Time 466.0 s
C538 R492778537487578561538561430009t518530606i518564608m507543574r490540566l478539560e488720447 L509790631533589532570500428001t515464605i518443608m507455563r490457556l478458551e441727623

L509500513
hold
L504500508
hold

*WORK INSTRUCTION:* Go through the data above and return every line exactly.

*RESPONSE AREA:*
Time 466.0 s
C538 R492778537487578561538561430009t518530606i518564608m507543574r490540566l478539560e488720447 L509790631533589532570500428001t515464605i518443608m507455563r490457556l478458551e441727623

L509500513
hold
L504500508
hold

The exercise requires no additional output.